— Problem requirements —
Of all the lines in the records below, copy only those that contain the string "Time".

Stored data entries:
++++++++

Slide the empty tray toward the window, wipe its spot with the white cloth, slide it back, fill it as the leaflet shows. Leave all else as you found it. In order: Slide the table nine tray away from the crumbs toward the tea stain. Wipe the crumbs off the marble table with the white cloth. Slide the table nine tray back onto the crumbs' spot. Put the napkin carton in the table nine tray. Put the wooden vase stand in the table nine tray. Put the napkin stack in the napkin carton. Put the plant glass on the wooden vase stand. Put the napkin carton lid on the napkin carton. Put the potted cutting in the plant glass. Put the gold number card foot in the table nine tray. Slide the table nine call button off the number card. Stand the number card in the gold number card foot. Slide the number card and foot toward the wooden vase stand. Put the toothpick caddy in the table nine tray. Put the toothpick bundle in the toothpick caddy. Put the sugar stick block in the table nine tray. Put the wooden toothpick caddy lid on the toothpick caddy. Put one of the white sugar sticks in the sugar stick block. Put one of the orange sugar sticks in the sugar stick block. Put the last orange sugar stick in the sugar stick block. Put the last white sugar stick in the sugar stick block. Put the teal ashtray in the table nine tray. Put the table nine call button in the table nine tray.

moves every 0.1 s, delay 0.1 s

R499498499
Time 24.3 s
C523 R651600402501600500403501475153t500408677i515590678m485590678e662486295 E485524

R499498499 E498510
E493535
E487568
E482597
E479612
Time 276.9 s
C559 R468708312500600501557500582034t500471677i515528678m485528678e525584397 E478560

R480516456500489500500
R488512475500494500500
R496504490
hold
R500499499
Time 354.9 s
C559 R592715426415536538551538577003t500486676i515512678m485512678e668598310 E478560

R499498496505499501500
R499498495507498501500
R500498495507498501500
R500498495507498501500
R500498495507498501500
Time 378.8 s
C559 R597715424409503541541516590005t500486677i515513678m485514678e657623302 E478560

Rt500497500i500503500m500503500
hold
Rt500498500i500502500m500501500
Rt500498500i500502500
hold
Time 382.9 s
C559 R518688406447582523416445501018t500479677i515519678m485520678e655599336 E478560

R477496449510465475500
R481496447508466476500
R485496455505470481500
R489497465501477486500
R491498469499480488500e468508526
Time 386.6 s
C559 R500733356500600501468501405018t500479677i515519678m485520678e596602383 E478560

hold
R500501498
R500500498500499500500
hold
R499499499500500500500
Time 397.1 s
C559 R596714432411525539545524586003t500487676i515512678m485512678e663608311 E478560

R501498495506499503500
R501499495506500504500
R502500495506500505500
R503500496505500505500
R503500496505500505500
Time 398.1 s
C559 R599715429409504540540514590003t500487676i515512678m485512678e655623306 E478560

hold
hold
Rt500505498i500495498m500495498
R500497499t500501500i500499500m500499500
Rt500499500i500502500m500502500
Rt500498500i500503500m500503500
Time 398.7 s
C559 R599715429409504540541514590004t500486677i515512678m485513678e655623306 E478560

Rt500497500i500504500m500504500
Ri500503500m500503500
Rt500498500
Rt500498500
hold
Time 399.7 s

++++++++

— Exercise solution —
Time 24.3 s
Time 276.9 s
Time 354.9 s
Time 378.8 s
Time 382.9 s
Time 386.6 s
Time 397.1 s
Time 398.1 s
Time 398.7 s
Time 399.7 s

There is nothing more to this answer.